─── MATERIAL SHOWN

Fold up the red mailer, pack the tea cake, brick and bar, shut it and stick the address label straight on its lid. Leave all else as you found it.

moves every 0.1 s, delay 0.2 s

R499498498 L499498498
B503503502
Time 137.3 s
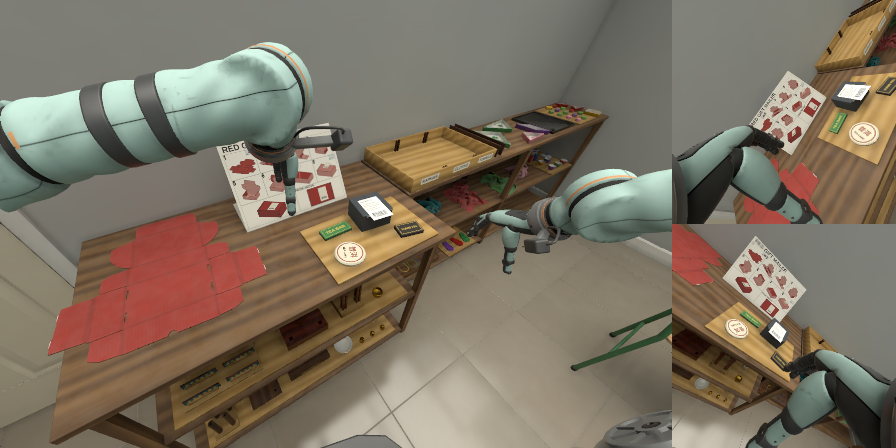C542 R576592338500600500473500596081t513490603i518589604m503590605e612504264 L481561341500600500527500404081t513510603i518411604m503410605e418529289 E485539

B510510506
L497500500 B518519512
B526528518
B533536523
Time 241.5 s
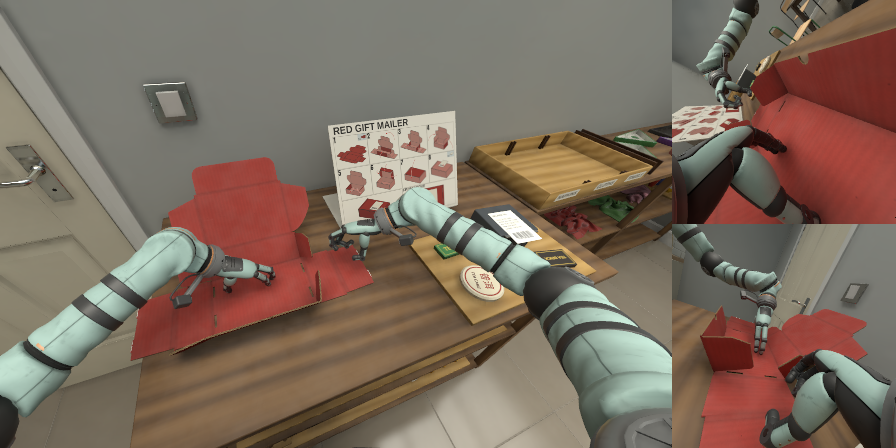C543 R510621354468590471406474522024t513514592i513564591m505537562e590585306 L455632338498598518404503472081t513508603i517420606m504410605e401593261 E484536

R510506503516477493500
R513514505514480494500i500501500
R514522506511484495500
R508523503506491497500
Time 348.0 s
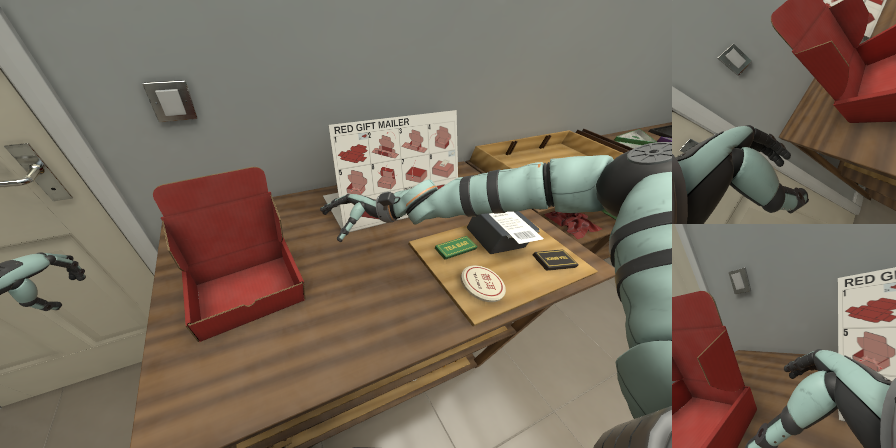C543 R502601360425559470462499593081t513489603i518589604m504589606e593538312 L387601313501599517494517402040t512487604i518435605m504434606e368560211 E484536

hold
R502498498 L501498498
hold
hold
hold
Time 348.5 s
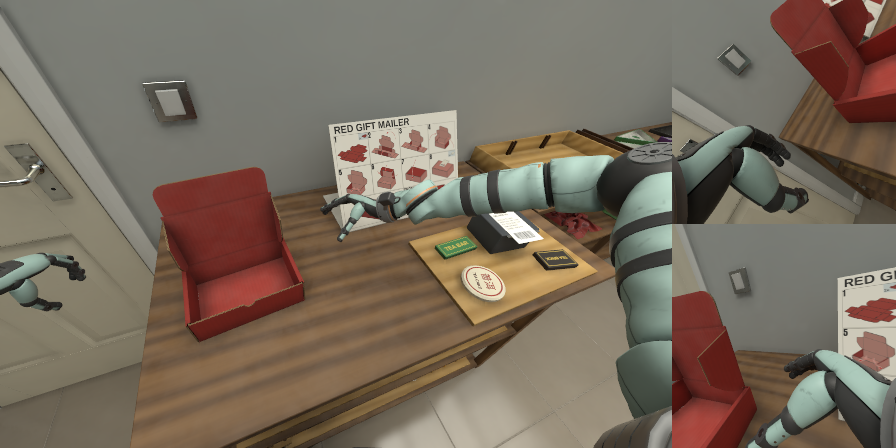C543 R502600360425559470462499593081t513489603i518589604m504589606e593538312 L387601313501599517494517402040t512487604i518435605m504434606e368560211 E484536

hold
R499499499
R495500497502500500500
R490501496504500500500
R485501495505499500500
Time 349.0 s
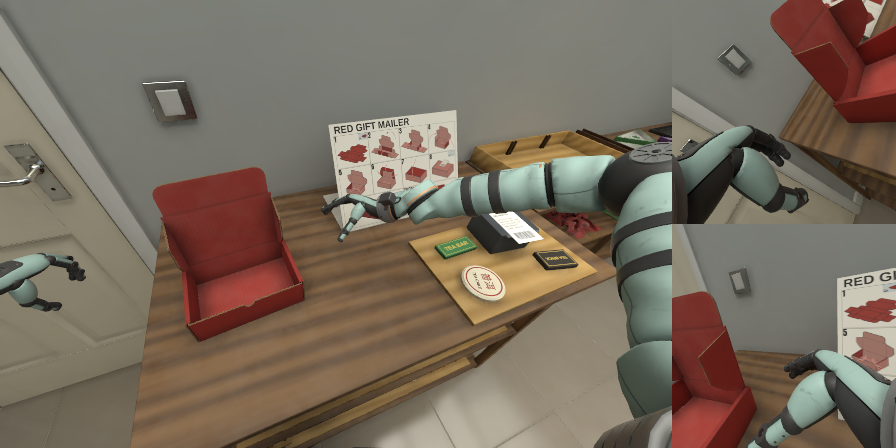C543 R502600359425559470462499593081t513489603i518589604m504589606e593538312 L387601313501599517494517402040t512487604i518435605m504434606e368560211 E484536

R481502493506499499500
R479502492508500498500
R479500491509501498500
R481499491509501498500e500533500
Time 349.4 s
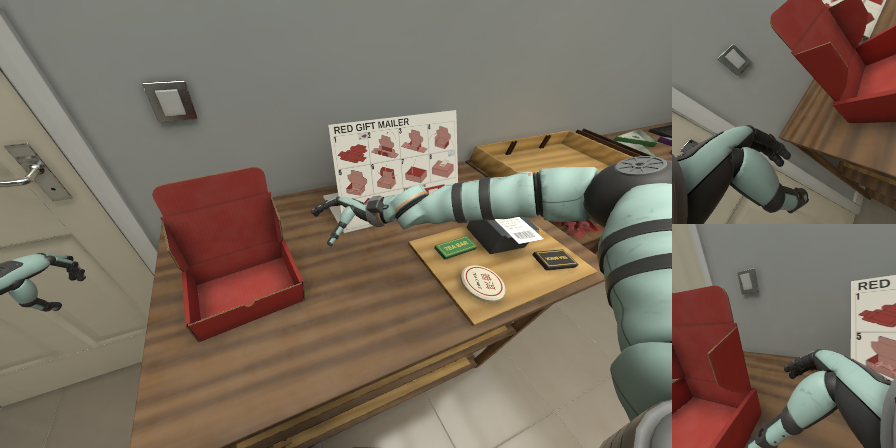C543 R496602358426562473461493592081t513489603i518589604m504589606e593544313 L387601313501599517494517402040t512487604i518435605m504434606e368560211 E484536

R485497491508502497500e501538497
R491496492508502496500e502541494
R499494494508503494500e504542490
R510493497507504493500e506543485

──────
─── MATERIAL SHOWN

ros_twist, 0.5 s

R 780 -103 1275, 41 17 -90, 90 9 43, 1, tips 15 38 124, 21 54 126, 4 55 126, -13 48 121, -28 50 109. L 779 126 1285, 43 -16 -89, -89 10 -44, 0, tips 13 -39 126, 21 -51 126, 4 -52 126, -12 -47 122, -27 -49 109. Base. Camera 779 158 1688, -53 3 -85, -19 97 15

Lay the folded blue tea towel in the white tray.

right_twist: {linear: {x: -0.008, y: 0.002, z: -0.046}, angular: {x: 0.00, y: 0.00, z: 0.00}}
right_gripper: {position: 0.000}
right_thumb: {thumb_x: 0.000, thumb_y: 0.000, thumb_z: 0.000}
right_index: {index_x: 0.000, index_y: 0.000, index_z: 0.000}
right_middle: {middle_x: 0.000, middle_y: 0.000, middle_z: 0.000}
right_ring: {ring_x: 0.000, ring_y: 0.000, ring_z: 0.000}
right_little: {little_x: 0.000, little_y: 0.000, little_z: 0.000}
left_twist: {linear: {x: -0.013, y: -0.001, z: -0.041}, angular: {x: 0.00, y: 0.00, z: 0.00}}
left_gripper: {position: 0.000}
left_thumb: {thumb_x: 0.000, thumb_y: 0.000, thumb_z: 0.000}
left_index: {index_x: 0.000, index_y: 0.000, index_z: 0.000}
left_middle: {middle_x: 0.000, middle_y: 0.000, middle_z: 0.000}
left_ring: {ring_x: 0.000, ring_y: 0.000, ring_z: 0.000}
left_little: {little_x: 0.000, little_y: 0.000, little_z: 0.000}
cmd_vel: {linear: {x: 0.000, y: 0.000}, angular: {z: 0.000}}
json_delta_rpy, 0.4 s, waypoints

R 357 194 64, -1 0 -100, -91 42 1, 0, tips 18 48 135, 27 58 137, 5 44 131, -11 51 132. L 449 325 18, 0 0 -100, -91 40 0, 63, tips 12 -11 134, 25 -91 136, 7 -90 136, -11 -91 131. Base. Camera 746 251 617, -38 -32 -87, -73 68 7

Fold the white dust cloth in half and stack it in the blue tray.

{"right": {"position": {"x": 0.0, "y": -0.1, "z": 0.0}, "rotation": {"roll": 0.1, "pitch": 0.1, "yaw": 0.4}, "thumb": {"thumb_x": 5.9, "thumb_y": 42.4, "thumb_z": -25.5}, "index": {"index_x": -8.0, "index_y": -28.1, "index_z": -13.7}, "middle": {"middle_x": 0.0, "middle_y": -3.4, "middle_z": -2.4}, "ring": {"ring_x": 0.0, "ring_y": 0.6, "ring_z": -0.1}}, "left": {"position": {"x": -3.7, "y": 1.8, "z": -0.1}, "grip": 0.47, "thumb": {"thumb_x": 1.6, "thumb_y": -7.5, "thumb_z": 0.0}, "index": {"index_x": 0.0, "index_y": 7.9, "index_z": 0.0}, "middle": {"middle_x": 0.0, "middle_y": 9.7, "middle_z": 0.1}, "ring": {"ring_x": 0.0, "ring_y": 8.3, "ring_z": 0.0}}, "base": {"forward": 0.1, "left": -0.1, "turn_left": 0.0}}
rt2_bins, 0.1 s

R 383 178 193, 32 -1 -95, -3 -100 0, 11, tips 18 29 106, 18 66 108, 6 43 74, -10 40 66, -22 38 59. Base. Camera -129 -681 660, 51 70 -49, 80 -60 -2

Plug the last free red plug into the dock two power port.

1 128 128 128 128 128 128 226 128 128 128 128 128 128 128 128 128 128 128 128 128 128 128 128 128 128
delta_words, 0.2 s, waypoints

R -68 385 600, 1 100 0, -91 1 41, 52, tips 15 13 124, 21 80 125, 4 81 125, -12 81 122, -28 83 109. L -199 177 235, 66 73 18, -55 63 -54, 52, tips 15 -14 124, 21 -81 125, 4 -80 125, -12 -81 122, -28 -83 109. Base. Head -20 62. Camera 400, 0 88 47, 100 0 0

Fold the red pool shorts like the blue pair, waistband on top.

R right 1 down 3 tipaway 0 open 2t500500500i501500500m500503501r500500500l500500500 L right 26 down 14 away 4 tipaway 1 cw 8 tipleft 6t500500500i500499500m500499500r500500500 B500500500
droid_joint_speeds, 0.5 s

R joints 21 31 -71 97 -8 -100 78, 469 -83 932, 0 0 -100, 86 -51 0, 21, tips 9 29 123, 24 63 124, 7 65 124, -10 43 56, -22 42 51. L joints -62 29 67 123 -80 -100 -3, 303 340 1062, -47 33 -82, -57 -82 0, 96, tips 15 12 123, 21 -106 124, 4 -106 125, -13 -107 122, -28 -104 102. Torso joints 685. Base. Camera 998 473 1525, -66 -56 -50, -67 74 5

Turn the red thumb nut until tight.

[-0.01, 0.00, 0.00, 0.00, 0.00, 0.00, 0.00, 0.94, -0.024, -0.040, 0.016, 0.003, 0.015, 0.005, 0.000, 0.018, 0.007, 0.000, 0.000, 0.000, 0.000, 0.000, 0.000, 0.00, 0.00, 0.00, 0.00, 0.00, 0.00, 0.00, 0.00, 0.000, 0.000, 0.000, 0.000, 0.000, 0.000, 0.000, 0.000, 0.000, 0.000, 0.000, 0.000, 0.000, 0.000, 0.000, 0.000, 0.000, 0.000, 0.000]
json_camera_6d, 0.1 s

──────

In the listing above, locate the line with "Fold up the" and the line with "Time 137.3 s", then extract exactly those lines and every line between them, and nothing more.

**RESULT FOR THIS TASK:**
Fold up the red mailer, pack the tea cake, brick and bar, shut it and stick the address label straight on its lid. Leave all else as you found it.

moves every 0.1 s, delay 0.2 s

R499498498 L499498498
B503503502
Time 137.3 s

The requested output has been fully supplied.